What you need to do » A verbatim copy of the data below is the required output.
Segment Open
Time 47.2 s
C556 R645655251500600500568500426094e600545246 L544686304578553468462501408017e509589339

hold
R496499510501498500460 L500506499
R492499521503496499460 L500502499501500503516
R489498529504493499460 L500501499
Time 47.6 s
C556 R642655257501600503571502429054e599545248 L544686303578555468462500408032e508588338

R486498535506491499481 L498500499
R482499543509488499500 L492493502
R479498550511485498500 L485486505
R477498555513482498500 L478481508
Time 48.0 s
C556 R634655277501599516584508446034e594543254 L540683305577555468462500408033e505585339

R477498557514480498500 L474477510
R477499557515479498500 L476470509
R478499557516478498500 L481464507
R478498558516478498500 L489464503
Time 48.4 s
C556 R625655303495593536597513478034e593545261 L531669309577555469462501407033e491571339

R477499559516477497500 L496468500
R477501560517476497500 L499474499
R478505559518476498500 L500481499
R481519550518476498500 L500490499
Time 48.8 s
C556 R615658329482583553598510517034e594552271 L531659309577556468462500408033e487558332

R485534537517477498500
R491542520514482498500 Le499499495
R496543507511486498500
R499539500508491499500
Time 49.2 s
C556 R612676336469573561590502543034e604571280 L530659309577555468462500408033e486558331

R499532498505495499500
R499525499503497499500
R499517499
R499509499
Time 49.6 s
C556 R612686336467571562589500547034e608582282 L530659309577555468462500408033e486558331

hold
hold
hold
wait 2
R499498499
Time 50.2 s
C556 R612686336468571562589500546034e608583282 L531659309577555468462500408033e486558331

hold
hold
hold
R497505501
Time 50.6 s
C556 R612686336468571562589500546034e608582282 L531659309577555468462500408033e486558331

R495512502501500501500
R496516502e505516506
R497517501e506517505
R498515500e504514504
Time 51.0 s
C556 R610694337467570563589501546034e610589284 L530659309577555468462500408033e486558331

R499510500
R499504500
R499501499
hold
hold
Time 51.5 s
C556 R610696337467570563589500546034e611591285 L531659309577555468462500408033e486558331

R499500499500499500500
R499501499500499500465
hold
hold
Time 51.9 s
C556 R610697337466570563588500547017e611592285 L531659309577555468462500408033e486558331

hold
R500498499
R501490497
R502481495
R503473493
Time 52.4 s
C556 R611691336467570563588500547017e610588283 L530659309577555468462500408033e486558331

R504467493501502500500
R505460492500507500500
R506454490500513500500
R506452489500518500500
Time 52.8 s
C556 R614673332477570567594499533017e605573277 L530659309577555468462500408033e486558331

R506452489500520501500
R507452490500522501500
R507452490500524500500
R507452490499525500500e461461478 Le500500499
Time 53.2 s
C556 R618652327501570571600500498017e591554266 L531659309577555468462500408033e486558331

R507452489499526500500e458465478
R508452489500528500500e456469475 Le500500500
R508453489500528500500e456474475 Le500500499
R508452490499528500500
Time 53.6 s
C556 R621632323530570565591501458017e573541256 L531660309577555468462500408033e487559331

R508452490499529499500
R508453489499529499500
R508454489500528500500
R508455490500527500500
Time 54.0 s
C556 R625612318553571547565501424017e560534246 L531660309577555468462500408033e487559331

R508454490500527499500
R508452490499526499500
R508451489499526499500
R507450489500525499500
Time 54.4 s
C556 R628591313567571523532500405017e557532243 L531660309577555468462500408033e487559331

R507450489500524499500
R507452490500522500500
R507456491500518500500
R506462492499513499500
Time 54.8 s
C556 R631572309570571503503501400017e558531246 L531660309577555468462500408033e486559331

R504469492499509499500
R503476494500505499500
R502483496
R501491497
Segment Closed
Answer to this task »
Time 47.2 s
C556 R645655251500600500568500426094e600545246 L544686304578553468462501408017e509589339

hold
R496499510501498500460 L500506499
R492499521503496499460 L500502499501500503516
R489498529504493499460 L500501499
Time 47.6 s
C556 R642655257501600503571502429054e599545248 L544686303578555468462500408032e508588338

R486498535506491499481 L498500499
R482499543509488499500 L492493502
R479498550511485498500 L485486505
R477498555513482498500 L478481508
Time 48.0 s
C556 R634655277501599516584508446034e594543254 L540683305577555468462500408033e505585339

R477498557514480498500 L474477510
R477499557515479498500 L476470509
R478499557516478498500 L481464507
R478498558516478498500 L489464503
Time 48.4 s
C556 R625655303495593536597513478034e593545261 L531669309577555469462501407033e491571339

R477499559516477497500 L496468500
R477501560517476497500 L499474499
R478505559518476498500 L500481499
R481519550518476498500 L500490499
Time 48.8 s
C556 R615658329482583553598510517034e594552271 L531659309577556468462500408033e487558332

R485534537517477498500
R491542520514482498500 Le499499495
R496543507511486498500
R499539500508491499500
Time 49.2 s
C556 R612676336469573561590502543034e604571280 L530659309577555468462500408033e486558331

R499532498505495499500
R499525499503497499500
R499517499
R499509499
Time 49.6 s
C556 R612686336467571562589500547034e608582282 L530659309577555468462500408033e486558331

hold
hold
hold
wait 2
R499498499
Time 50.2 s
C556 R612686336468571562589500546034e608583282 L531659309577555468462500408033e486558331

hold
hold
hold
R497505501
Time 50.6 s
C556 R612686336468571562589500546034e608582282 L531659309577555468462500408033e486558331

R495512502501500501500
R496516502e505516506
R497517501e506517505
R498515500e504514504
Time 51.0 s
C556 R610694337467570563589501546034e610589284 L530659309577555468462500408033e486558331

R499510500
R499504500
R499501499
hold
hold
Time 51.5 s
C556 R610696337467570563589500546034e611591285 L531659309577555468462500408033e486558331

R499500499500499500500
R499501499500499500465
hold
hold
Time 51.9 s
C556 R610697337466570563588500547017e611592285 L531659309577555468462500408033e486558331

hold
R500498499
R501490497
R502481495
R503473493
Time 52.4 s
C556 R611691336467570563588500547017e610588283 L530659309577555468462500408033e486558331

R504467493501502500500
R505460492500507500500
R506454490500513500500
R506452489500518500500
Time 52.8 s
C556 R614673332477570567594499533017e605573277 L530659309577555468462500408033e486558331

R506452489500520501500
R507452490500522501500
R507452490500524500500
R507452490499525500500e461461478 Le500500499
Time 53.2 s
C556 R618652327501570571600500498017e591554266 L531659309577555468462500408033e486558331

R507452489499526500500e458465478
R508452489500528500500e456469475 Le500500500
R508453489500528500500e456474475 Le500500499
R508452490499528500500
Time 53.6 s
C556 R621632323530570565591501458017e573541256 L531660309577555468462500408033e487559331

R508452490499529499500
R508453489499529499500
R508454489500528500500
R508455490500527500500
Time 54.0 s
C556 R625612318553571547565501424017e560534246 L531660309577555468462500408033e487559331

R508454490500527499500
R508452490499526499500
R508451489499526499500
R507450489500525499500
Time 54.4 s
C556 R628591313567571523532500405017e557532243 L531660309577555468462500408033e487559331

R507450489500524499500
R507452490500522500500
R507456491500518500500
R506462492499513499500
Time 54.8 s
C556 R631572309570571503503501400017e558531246 L531660309577555468462500408033e486559331

R504469492499509499500
R503476494500505499500
R502483496
R501491497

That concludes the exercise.